I'm the mother-of-the-year. Letting my not-yet-two-year-old comfort me.

I did pull myself together pretty quickly (for me, anyway) but he's definitely been on my mind since.

Something I've never really told anyone: I'm not actually sure I know anything about the man. I was deeply, completely, hopelessly, helplessly in love with him, and I realize now that I might not even know his real name. That's the real reason I've not made any serious attempts to find him. I did quite a bit of investigating on my own, a year and a half ago, and what I discovered rocked the foundations of my world.

His house, might not be his house. His name, might not be his name. I may know nothing true about the man whose DNA composes half the genetic material of my child.

I may have been quite thoroughly duped. He may be sitting somewhere, laughing to himself about how easy that dumb American girl was. It is a possibility I can no longer fully ignore.
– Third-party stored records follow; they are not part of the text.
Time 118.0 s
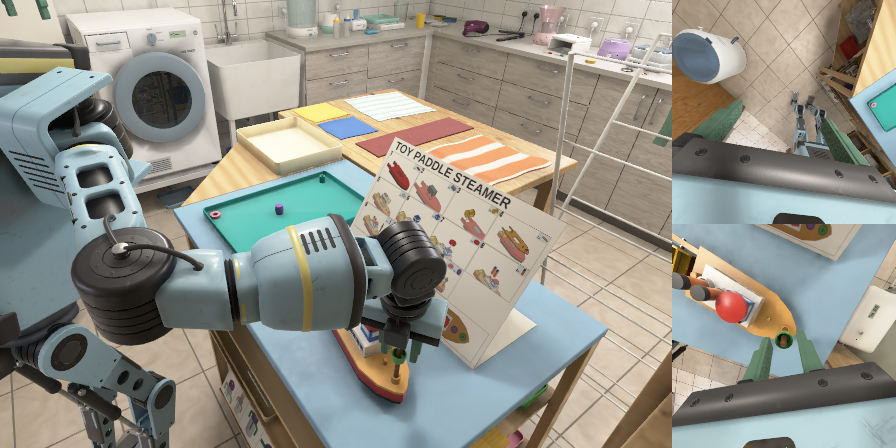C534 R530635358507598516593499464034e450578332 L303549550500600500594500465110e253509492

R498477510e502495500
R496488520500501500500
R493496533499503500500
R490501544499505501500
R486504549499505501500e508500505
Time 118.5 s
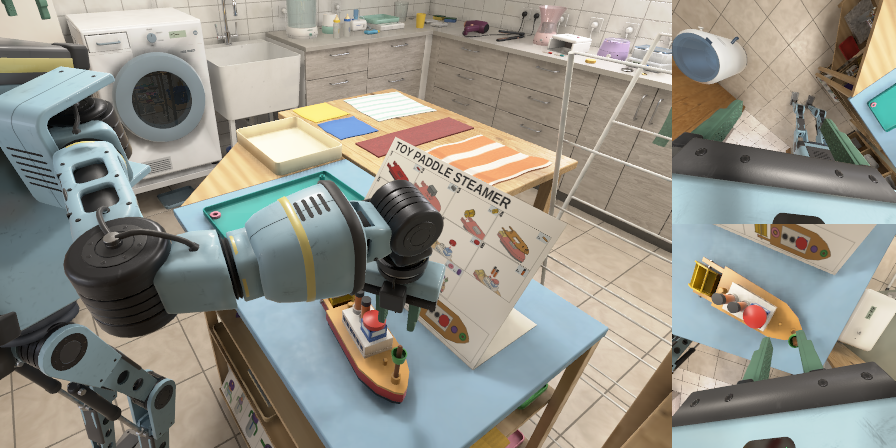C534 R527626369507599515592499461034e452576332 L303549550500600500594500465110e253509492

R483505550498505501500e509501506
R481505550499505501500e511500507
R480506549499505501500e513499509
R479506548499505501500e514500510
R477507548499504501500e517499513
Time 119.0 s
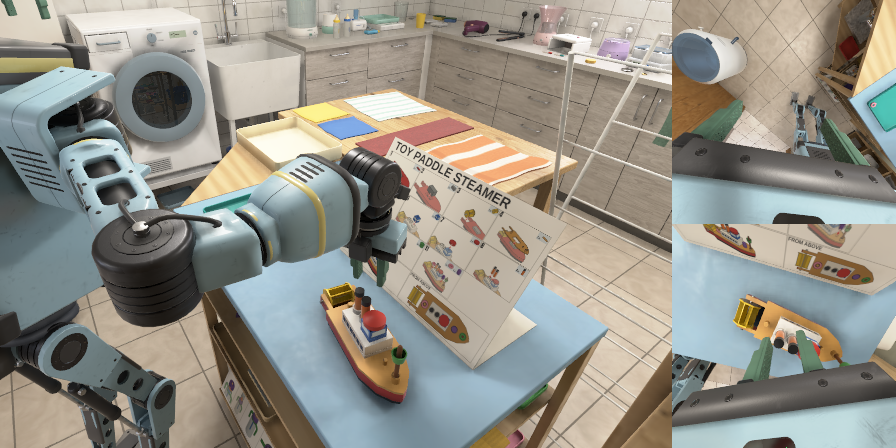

I'd like to think that if he is out there somewhere, he feels some pang of regret for what he did. To that end, I do still email him once a month (or, maybe once every other month) with a few pictures and some choice anecdotes.

This unbroken stream of unreturned communication has turned him into something of a priest, or a god, for me. I confess my sins to him. It's something I always did; he always did know all my secrets. But this is different. I have no expectation of ever hearing from him again. He is a non-entity, but one I still feel immeasurably close to. I tell him everything now without hesitation, without remorse, without anything at all except relief. Knowing that he can never, never pass judgment on me because of what he's done, I feel absolved after each of these missives.

I imagine this is how people feel when they talk to God. Or go to confession. I do neither, these days, but I do email my daughter's father.